鹿角市のブランド豚肉「八幡平ポーク」が、国の保護制度「地域団体商標」に登録され、関係者が市に報告しました。
地域団体商標は、地名と商品名から名づけられた地域ブランドを保護する国の制度で、登録者以外は名のれなくなるため、品質の保証や知名度の高まりにつながるとされています。
八幡平ポークは鹿角市など9つの農場で生産されていて、中心を担う八幡平ポークグループだけで年間でおよそ16万頭を出荷しています。
健康管理の数値化や、専用の診療所、獣医の配置などによる高い品質を売りにしていて、3年前の国内最大級の豚肉のコンテストでは見た目、食味の良さから最優秀賞を受賞しました。
知名度が高まるなか、正規の商品以外のものが見られていたとし、養豚業者や販売業者らで協同組合をつくり、特許庁に出願していた商標が、先月18日に登録されました。
八幡平ポークが登録された時点で、豚肉の登録は全国唯一で、ほかの品目では秋田県内に12件、鹿角市には「比内地鶏」があります。
関係者たちが21日に市役所を訪れ、念願の登録を報告しました。
協同組合の理事長で八幡平養豚組合の阿部正樹代表(58)は、「健康で安全な豚肉を育てることが、おいしい豚肉の基本と思っている。

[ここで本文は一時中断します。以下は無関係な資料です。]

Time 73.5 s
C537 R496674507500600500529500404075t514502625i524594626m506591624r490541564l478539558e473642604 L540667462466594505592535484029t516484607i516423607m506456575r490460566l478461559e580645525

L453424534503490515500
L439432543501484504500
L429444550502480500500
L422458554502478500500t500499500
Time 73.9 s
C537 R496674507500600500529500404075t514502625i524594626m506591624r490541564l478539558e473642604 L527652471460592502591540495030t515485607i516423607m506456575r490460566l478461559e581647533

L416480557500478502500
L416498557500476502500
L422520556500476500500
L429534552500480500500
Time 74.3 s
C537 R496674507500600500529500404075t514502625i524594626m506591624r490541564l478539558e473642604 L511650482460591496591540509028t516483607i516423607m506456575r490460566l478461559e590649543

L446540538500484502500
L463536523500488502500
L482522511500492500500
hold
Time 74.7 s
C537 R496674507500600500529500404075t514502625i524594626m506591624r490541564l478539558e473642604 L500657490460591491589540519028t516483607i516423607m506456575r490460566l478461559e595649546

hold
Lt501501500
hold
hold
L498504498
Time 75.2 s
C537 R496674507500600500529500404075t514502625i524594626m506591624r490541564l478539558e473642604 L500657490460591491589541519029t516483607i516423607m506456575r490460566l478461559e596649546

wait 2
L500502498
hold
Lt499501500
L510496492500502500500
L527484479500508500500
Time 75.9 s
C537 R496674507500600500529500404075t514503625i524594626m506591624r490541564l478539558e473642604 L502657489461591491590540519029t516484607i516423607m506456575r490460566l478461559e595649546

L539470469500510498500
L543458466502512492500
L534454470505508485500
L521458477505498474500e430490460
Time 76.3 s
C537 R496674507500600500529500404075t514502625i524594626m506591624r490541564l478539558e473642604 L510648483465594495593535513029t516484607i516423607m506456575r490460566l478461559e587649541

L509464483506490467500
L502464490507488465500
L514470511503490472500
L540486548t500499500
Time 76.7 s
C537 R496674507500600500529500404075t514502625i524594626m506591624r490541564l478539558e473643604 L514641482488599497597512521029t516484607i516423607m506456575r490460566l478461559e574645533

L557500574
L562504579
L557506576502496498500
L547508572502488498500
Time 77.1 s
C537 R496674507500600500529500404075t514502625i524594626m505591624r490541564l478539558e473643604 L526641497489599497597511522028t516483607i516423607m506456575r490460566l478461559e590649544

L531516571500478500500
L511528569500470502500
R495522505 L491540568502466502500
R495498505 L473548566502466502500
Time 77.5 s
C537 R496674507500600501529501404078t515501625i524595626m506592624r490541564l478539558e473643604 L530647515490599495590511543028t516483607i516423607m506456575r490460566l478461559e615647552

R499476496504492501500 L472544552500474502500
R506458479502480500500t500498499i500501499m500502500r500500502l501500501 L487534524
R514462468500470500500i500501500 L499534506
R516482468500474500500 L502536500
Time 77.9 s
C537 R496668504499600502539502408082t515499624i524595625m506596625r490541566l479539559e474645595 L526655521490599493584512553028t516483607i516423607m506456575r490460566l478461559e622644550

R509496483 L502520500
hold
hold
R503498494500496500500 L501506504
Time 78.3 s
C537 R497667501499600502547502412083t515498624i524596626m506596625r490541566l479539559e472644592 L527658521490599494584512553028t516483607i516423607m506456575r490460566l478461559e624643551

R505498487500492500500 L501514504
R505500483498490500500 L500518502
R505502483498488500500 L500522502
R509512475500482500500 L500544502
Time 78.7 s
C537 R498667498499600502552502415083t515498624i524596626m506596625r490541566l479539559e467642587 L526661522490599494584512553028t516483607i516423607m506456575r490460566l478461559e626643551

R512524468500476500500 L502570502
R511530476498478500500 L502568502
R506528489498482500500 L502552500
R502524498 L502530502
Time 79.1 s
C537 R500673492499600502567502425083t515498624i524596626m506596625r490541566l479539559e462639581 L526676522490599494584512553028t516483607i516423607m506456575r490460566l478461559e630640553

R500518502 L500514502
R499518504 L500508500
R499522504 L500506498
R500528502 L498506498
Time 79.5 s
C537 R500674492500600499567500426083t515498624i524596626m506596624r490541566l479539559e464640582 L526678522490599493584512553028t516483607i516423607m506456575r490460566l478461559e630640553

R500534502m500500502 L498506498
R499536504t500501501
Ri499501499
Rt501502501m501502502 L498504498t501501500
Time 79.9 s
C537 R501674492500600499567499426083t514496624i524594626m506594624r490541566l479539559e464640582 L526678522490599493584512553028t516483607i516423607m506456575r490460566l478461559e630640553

地域ブランドとしての責任を胸に、地域の皆さんにますます喜んでもらえる豚肉を生産していく」と述べました。
また出願に携わった弁理士は登録されたポイントの一つとして、「八幡平ポークという名称が東北各県や首都圏にも認知されている」と説明しました。
報告を受けた笹本市長は、「地元に愛され、観光客にも、お歳暮で手に取った人にもおいしさが認知されている。引き続き全国においしさと感動を届けてください」と期待しました。